Billy Rees

Personal information
- Full name: William Rees
- Date of birth: 10 March 1924
- Place of birth: Blaengarw, Wales
- Date of death: 27 July 1996 (aged 72)
- Place of death: Bridgend, Wales
- Height: 5 ft 11 in (1.80 m)
- Position: Inside forward

Senior career*
- Years: Team / Apps / (Gls)
- 1944–1949: Cardiff City / 101 / (33)
- 1949–1950: Tottenham Hotspur / 11 / (3)
- 1950–1956: Leyton Orient / 184 / (58)
- 1956–1959: Headington United / 122 / (58)
- 1959–1960: Kettering Town / ? / (?)

International career
- 1949–1950: Wales / 4 / (0)

= Billy Rees =

Welsh footballer

William Rees (10 March 1924 – 27 July 1996) was a Welsh professional footballer and Wales international.

==Career==

Rees was born in Pwllcarn Terrace, Blaengarw. He had been working as a coal miner while playing amateur football for Carn Rovers when he was spotted by Cardiff City manager Cyril Spiers. He made eighty-three appearances in wartime fixtures for the club, scoring seventy-four times, as well as appearing in a wartime international for Wales against England in May 1945. With the Football League returning following the end of the war Rees became a major part of the side, helping them to promotion in the first season. He finished as top scorer the following year but at the end of the 1948-49 season his good form saw Tottenham Hotspur take him to London for £14,000, just weeks after winning the first of his four Wales caps against Northern Ireland.
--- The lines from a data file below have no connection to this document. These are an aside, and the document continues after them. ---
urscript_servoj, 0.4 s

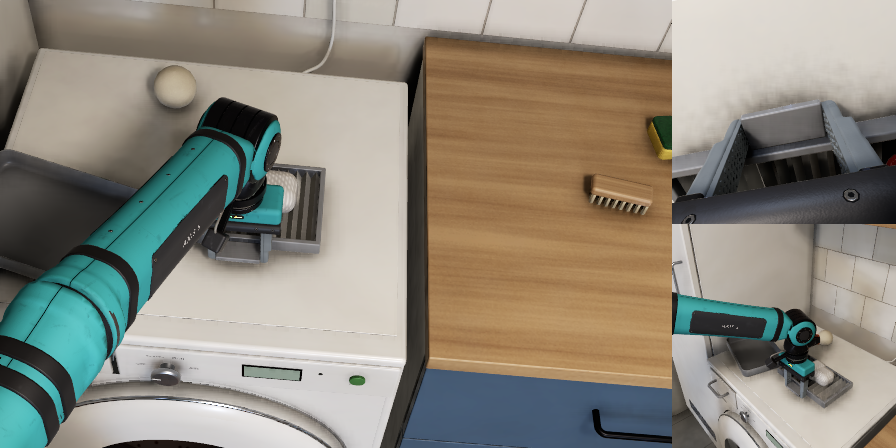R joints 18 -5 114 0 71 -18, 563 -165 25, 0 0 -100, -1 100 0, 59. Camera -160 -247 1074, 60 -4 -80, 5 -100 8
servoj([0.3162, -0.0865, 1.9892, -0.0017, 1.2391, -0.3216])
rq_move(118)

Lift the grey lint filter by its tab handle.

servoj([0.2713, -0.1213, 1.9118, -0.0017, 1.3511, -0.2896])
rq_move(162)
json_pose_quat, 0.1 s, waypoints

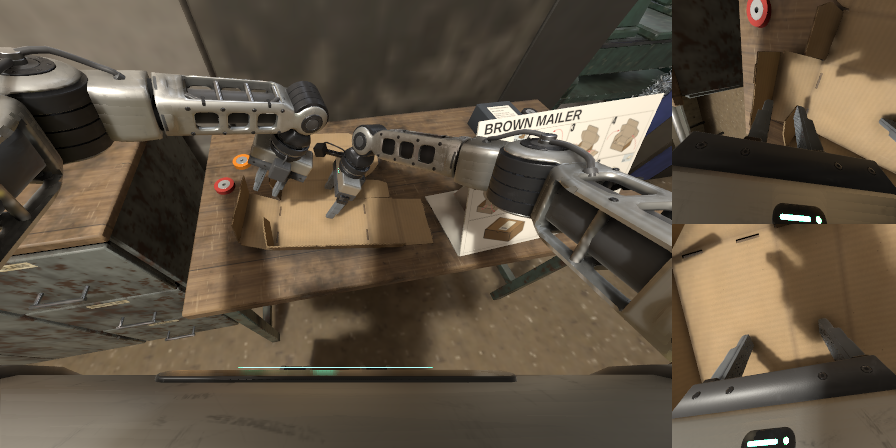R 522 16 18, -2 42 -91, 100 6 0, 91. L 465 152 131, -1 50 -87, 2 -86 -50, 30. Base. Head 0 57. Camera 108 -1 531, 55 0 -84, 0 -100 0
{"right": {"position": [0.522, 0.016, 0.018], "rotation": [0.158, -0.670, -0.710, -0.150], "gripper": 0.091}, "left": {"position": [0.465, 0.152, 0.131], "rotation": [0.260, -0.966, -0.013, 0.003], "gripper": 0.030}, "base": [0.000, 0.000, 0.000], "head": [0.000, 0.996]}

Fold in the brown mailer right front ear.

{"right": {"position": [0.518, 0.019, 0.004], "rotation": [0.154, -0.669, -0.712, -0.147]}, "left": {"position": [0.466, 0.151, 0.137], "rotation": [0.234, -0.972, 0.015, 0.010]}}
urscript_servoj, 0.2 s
Early into his Tottenham career he suffered from a number of minor injuries which caused his form to severely dip and he found himself out of the side. He was quickly sold to Leyton Orient at the end of the season for £14,500. He managed to return to form with Orient and spent six years at the club before ending his career with spells at non-league sides Headington United and Kettering Town.

Following his retirement from football he worked as a plant operator before later joining a pharmaceutical company based in Bridgend whilst living in nearby Llangeinor.